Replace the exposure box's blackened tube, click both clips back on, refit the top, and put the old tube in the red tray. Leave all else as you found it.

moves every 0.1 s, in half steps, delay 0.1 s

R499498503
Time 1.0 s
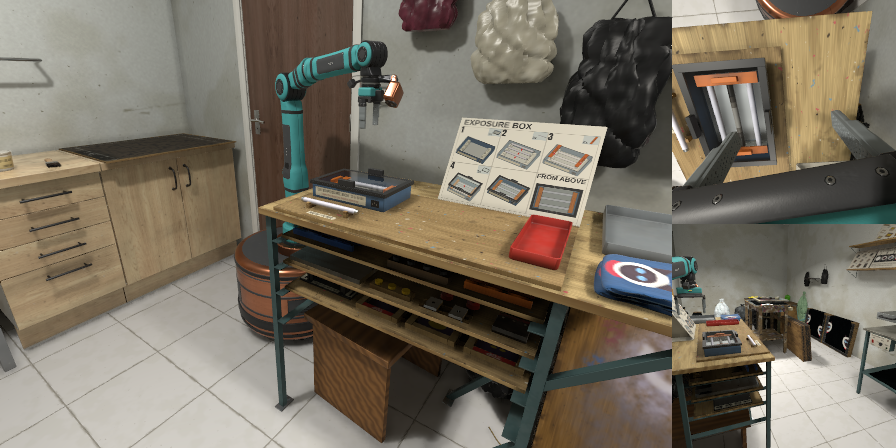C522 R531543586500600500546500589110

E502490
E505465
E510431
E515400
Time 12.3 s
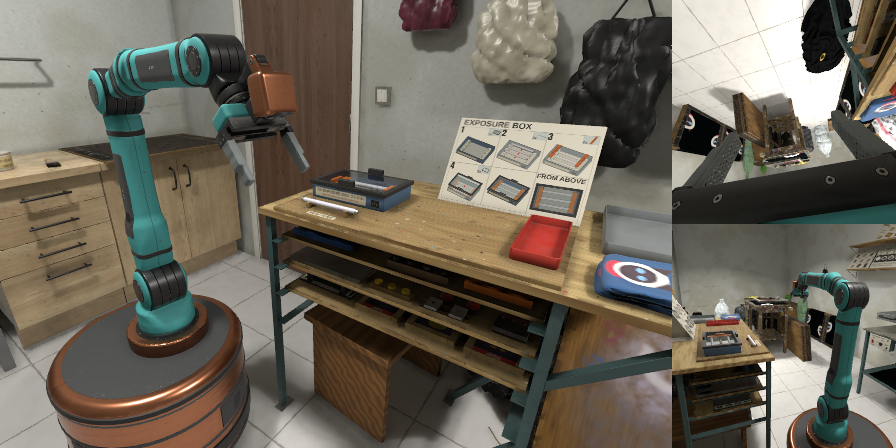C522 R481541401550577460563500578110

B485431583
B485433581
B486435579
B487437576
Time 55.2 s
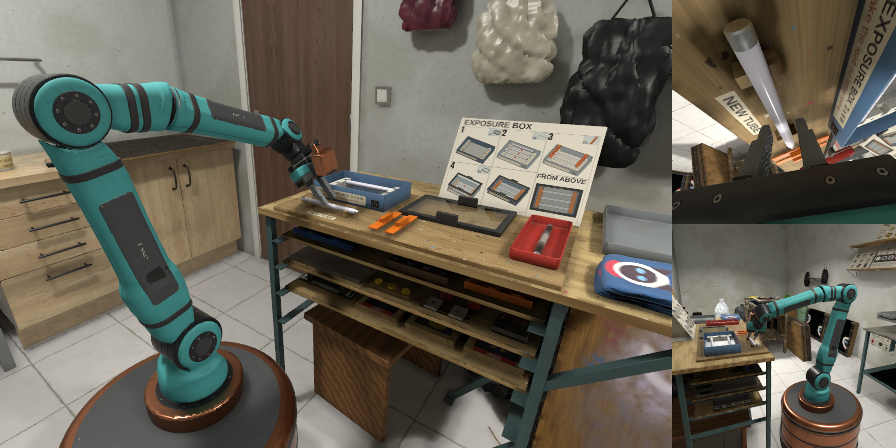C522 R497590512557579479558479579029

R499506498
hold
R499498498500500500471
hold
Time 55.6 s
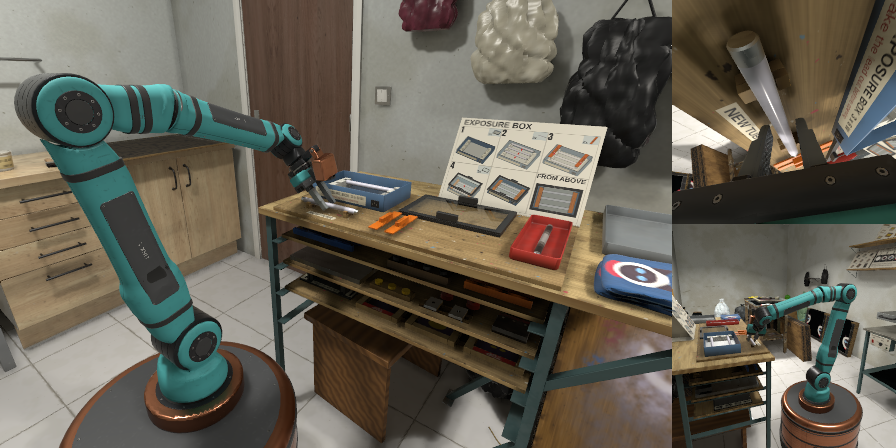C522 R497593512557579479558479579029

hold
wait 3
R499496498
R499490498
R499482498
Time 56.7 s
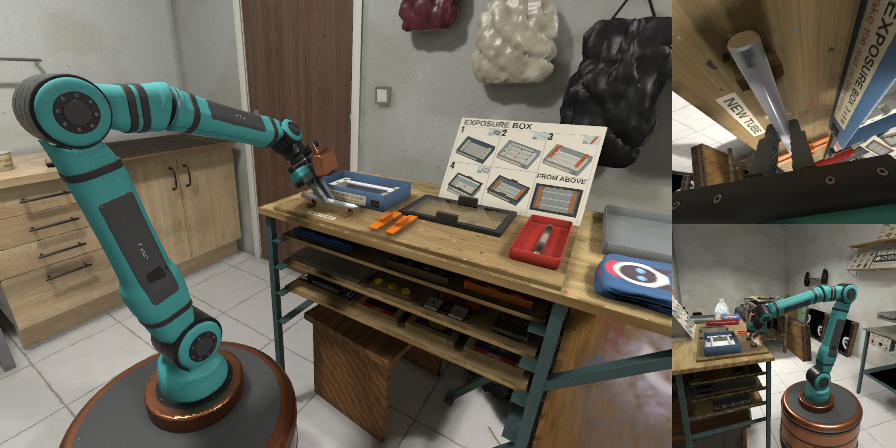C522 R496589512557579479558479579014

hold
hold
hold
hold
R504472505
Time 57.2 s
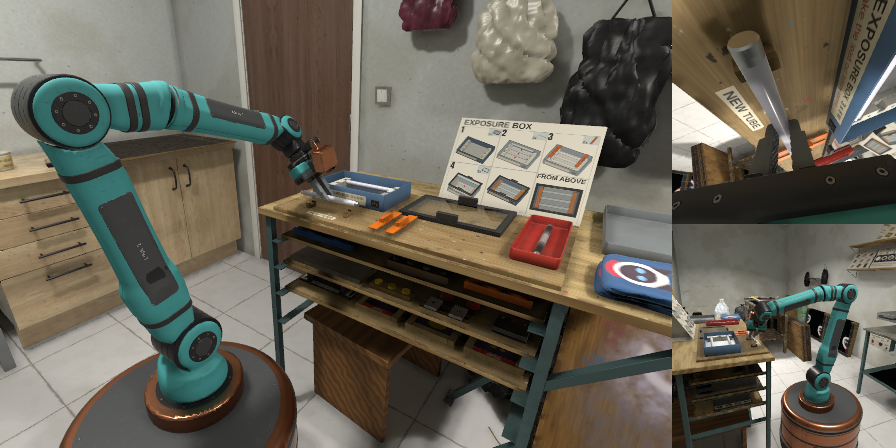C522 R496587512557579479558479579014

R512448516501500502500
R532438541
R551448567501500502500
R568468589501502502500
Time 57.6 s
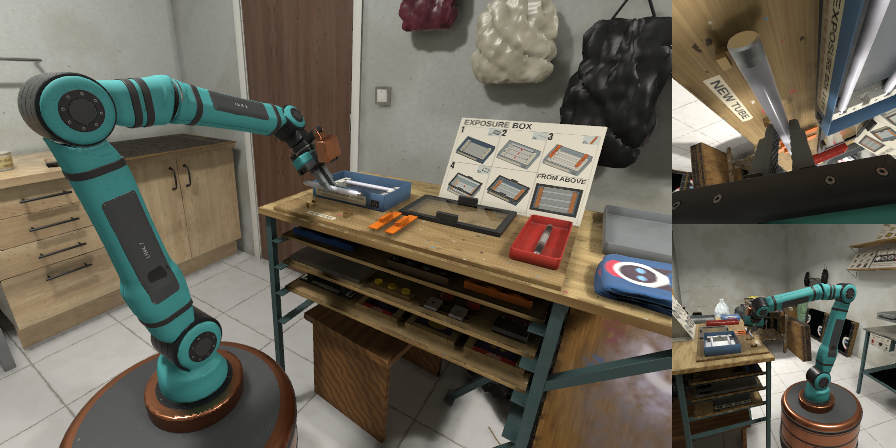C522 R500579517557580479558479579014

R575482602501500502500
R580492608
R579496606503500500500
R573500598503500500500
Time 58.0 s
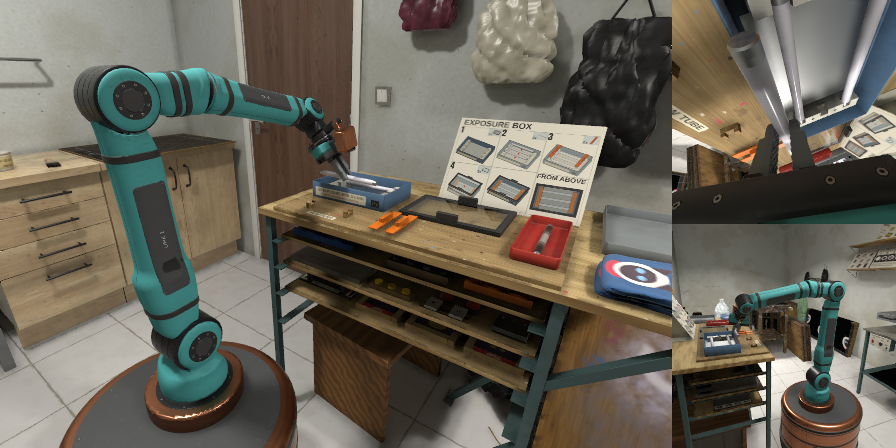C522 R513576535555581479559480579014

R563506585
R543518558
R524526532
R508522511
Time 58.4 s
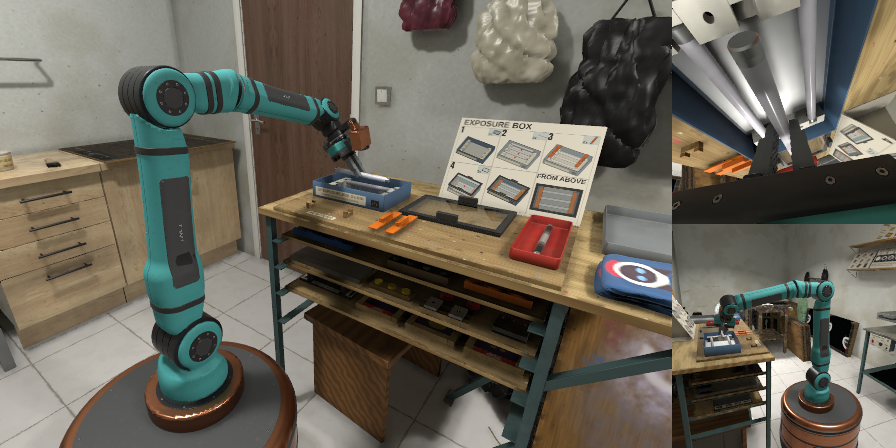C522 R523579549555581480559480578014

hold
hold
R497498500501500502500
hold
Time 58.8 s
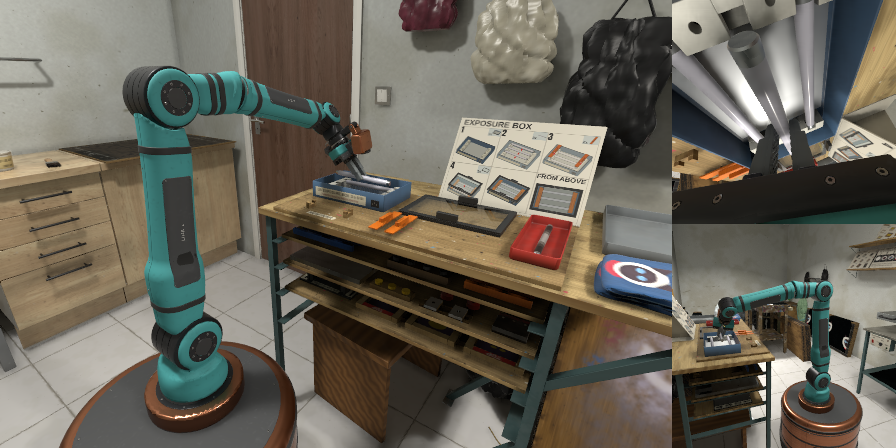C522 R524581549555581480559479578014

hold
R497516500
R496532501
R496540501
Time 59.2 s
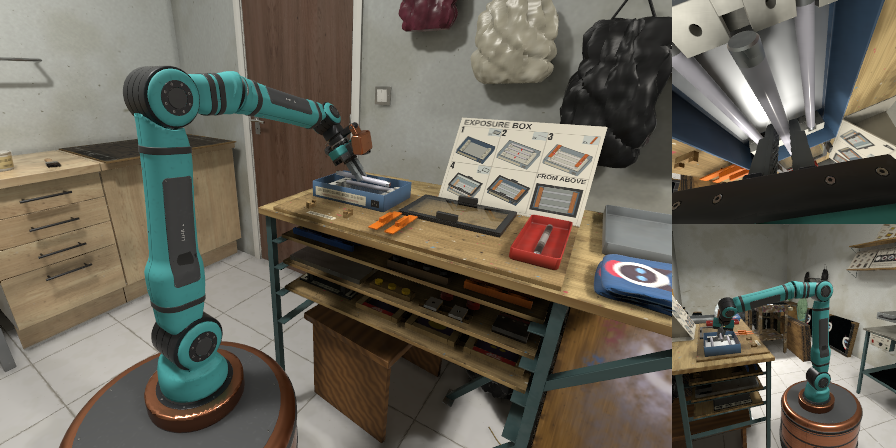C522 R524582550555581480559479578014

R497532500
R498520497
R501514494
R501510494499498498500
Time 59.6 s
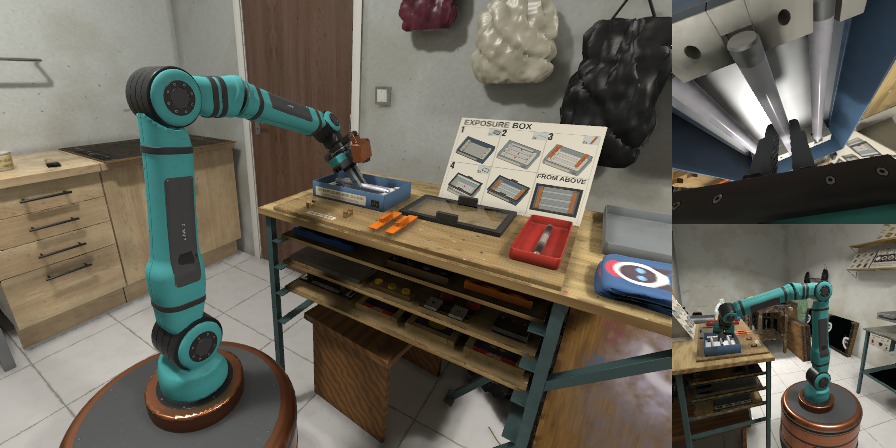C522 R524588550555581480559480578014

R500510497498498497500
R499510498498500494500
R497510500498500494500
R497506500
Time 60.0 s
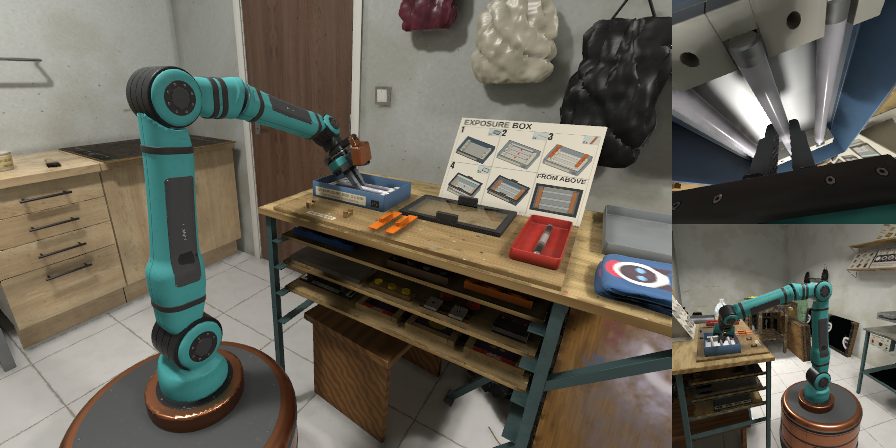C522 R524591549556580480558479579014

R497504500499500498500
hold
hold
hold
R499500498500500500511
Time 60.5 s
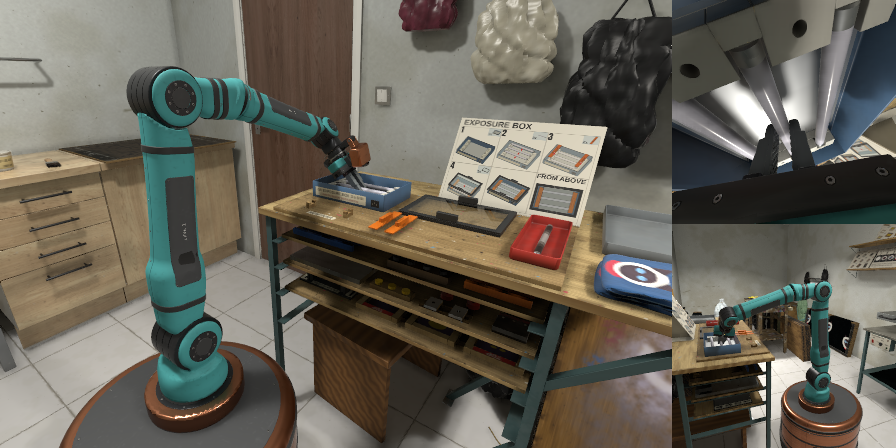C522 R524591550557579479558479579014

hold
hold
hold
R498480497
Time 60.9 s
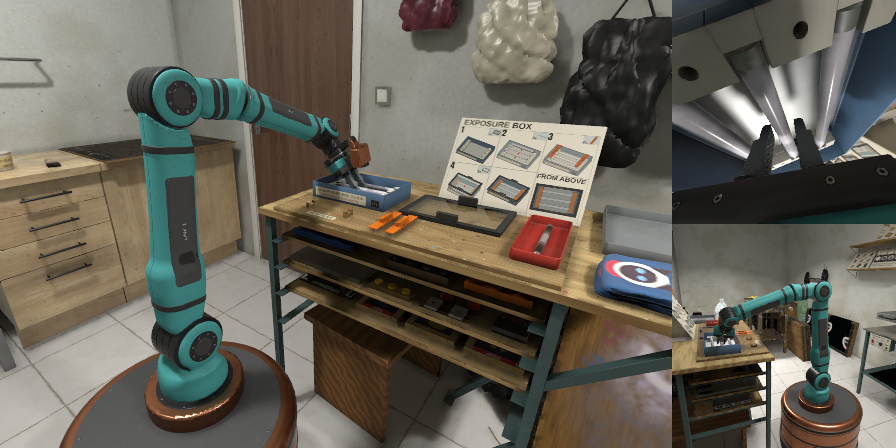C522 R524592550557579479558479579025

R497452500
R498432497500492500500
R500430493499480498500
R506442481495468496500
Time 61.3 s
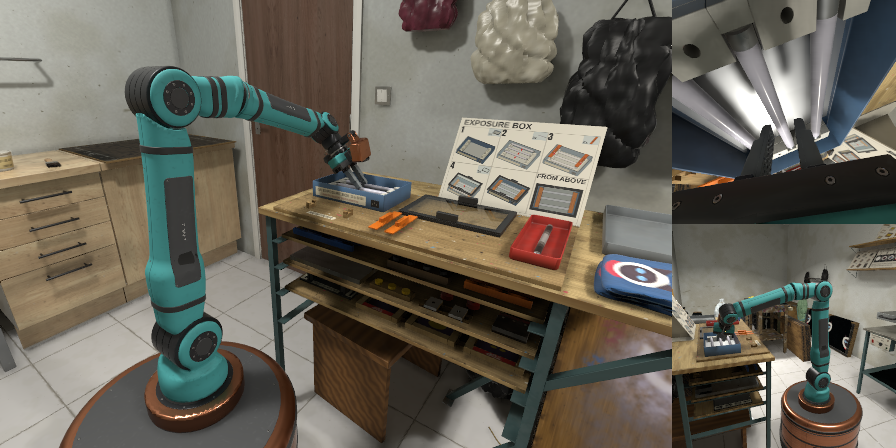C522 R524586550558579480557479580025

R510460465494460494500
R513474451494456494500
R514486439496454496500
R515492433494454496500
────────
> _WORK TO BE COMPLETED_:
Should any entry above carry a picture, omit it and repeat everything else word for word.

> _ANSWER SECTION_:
Replace the exposure box's blackened tube, click both clips back on, refit the top, and put the old tube in the red tray. Leave all else as you found it.

moves every 0.1 s, in half steps, delay 0.1 s

R499498503
Time 1.0 s
C522 R531543586500600500546500589110

E502490
E505465
E510431
E515400
Time 12.3 s
C522 R481541401550577460563500578110

B485431583
B485433581
B486435579
B487437576
Time 55.2 s
C522 R497590512557579479558479579029

R499506498
hold
R499498498500500500471
hold
Time 55.6 s
C522 R497593512557579479558479579029

hold
wait 3
R499496498
R499490498
R499482498
Time 56.7 s
C522 R496589512557579479558479579014

hold
hold
hold
hold
R504472505
Time 57.2 s
C522 R496587512557579479558479579014

R512448516501500502500
R532438541
R551448567501500502500
R568468589501502502500
Time 57.6 s
C522 R500579517557580479558479579014

R575482602501500502500
R580492608
R579496606503500500500
R573500598503500500500
Time 58.0 s
C522 R513576535555581479559480579014

R563506585
R543518558
R524526532
R508522511
Time 58.4 s
C522 R523579549555581480559480578014

hold
hold
R497498500501500502500
hold
Time 58.8 s
C522 R524581549555581480559479578014

hold
R497516500
R496532501
R496540501
Time 59.2 s
C522 R524582550555581480559479578014

R497532500
R498520497
R501514494
R501510494499498498500
Time 59.6 s
C522 R524588550555581480559480578014

R500510497498498497500
R499510498498500494500
R497510500498500494500
R497506500
Time 60.0 s
C522 R524591549556580480558479579014

R497504500499500498500
hold
hold
hold
R499500498500500500511
Time 60.5 s
C522 R524591550557579479558479579014

hold
hold
hold
R498480497
Time 60.9 s
C522 R524592550557579479558479579025

R497452500
R498432497500492500500
R500430493499480498500
R506442481495468496500
Time 61.3 s
C522 R524586550558579480557479580025

R510460465494460494500
R513474451494456494500
R514486439496454496500
R515492433494454496500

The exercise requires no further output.